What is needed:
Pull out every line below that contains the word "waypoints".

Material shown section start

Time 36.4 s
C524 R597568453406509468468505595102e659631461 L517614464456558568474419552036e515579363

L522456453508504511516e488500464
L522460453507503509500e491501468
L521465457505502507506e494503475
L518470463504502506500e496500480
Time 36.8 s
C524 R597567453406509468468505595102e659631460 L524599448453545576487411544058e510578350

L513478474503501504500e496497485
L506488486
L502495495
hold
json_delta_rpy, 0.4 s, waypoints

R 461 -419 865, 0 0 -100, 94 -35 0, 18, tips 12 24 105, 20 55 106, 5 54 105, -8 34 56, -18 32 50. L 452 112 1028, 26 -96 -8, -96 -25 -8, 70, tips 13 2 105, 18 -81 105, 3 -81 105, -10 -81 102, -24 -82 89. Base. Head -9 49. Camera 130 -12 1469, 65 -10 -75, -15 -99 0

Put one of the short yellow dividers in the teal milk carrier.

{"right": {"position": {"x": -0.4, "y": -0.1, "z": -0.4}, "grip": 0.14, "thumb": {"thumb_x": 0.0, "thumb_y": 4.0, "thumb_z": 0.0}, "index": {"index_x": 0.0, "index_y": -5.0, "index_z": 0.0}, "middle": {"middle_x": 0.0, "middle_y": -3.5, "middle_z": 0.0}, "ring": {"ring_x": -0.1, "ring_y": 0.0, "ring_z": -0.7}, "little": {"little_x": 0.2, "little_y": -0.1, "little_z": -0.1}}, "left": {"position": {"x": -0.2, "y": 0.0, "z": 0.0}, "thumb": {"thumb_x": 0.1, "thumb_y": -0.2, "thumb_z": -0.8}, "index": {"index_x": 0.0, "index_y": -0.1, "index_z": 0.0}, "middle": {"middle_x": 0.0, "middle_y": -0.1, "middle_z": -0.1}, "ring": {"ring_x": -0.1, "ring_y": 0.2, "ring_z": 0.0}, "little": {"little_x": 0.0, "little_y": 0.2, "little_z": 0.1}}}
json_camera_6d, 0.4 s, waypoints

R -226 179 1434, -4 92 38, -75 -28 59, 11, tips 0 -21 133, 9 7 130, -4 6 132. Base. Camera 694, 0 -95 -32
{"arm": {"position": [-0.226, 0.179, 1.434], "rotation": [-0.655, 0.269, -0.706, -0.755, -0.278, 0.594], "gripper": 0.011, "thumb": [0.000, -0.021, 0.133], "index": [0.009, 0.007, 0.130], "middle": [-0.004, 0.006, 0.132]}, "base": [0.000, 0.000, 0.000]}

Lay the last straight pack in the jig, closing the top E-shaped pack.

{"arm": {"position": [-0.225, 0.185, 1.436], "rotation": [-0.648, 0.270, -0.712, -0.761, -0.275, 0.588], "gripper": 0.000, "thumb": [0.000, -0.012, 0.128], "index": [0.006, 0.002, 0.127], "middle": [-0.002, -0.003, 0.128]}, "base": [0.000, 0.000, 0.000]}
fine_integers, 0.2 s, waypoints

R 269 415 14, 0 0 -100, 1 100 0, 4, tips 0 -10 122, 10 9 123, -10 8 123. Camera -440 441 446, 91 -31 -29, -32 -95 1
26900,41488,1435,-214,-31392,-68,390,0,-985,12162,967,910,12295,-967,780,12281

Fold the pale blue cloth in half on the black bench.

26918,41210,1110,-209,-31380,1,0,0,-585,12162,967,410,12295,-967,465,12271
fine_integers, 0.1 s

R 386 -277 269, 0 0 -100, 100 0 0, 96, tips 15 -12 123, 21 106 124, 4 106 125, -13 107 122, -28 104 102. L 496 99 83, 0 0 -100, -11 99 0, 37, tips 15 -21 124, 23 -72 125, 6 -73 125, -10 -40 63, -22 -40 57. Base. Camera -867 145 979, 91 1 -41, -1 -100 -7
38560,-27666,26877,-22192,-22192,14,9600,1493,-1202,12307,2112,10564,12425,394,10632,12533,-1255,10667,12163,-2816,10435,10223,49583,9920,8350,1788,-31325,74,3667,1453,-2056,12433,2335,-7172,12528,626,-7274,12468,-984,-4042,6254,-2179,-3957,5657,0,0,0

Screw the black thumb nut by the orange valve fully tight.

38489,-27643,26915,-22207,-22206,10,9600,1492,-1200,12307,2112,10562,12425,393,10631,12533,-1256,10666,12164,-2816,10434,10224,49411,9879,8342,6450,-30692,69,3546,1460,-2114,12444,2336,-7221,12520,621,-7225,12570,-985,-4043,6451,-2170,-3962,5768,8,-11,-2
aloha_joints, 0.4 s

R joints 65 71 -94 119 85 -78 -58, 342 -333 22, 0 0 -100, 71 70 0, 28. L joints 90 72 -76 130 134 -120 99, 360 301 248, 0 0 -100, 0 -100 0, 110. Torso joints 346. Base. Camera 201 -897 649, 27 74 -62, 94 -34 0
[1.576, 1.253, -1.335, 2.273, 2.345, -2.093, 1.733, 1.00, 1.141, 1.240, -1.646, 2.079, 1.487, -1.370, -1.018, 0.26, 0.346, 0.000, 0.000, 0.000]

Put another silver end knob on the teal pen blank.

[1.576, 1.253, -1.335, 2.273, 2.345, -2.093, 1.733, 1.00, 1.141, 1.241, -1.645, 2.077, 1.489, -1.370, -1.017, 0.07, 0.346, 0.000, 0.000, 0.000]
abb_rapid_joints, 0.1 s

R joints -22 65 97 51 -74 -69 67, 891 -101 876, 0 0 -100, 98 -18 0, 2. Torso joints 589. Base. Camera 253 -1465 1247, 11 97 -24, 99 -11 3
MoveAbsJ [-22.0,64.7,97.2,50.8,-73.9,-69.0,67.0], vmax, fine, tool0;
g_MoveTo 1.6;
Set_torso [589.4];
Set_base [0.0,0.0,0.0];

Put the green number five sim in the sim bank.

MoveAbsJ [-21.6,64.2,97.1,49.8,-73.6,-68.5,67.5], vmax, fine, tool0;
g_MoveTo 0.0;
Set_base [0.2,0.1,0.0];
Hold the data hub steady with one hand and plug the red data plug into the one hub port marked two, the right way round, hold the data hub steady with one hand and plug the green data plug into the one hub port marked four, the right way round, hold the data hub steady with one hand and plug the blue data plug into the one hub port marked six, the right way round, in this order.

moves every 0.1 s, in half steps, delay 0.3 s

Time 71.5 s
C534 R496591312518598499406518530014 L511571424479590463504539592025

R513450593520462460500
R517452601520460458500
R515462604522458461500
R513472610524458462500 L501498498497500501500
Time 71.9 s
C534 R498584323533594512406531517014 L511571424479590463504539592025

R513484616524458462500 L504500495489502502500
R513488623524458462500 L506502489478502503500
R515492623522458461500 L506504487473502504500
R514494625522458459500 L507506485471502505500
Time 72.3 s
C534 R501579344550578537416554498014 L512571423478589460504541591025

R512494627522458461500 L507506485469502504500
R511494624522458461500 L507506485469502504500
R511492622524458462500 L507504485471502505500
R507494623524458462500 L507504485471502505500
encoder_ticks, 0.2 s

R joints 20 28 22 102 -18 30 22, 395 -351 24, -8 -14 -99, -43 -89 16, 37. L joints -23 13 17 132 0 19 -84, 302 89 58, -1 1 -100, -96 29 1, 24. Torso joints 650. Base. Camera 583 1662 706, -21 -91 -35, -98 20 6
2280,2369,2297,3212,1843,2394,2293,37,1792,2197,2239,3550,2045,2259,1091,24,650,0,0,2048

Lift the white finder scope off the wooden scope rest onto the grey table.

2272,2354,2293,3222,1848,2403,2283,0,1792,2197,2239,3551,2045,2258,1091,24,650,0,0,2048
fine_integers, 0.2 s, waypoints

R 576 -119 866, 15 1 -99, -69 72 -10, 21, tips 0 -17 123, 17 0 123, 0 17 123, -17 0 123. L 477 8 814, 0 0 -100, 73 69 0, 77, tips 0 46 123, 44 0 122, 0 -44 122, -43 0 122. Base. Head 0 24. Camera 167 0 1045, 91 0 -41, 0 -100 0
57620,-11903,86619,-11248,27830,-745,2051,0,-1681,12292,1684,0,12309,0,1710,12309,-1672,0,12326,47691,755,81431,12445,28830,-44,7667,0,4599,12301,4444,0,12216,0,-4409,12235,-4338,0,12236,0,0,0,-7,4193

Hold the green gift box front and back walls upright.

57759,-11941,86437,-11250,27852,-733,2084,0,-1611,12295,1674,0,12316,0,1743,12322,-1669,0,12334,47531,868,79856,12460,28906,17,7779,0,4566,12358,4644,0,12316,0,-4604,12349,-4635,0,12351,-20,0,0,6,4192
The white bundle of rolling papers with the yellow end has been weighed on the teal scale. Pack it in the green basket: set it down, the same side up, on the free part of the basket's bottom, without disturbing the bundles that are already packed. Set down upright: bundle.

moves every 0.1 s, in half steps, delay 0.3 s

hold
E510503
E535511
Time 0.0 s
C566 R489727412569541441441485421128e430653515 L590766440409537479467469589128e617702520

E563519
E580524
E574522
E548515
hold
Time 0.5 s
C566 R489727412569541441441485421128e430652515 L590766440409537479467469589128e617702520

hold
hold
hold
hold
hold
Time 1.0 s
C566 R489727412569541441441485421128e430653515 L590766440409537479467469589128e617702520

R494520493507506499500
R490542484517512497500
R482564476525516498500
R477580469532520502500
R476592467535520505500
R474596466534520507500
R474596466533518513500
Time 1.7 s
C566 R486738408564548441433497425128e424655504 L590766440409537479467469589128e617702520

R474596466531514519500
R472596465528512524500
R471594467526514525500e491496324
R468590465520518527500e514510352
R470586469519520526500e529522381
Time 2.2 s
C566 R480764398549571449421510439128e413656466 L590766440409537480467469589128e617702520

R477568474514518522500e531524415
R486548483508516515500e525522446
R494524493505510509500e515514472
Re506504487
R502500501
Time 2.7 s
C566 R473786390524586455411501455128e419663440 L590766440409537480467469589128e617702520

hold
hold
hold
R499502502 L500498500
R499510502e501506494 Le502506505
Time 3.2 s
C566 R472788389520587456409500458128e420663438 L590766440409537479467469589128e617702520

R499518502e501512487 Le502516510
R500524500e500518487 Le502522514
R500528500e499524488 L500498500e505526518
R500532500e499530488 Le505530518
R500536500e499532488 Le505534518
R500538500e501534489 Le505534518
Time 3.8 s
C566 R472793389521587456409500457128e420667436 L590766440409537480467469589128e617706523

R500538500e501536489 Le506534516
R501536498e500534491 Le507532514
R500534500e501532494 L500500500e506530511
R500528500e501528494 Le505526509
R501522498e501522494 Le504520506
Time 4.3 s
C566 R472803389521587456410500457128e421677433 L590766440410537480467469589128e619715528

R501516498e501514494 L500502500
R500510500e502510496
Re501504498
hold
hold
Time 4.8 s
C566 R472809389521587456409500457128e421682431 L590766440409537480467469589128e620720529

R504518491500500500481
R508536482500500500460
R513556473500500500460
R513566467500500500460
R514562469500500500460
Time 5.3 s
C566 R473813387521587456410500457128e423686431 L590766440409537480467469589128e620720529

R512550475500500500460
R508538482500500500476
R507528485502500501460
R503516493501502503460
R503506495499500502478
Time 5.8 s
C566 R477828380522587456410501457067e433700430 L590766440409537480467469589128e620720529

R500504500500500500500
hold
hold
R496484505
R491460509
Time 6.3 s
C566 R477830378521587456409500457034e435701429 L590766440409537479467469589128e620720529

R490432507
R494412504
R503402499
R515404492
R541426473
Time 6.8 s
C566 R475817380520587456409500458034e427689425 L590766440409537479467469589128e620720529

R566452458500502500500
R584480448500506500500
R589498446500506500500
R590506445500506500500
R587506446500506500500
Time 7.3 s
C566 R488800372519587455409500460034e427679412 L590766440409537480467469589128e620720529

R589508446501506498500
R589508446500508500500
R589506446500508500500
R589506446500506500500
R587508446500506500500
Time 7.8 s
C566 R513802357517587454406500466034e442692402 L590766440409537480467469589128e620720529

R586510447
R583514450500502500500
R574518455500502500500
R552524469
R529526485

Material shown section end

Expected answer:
json_delta_rpy, 0.4 s, waypoints
json_camera_6d, 0.4 s, waypoints
fine_integers, 0.2 s, waypoints
fine_integers, 0.2 s, waypoints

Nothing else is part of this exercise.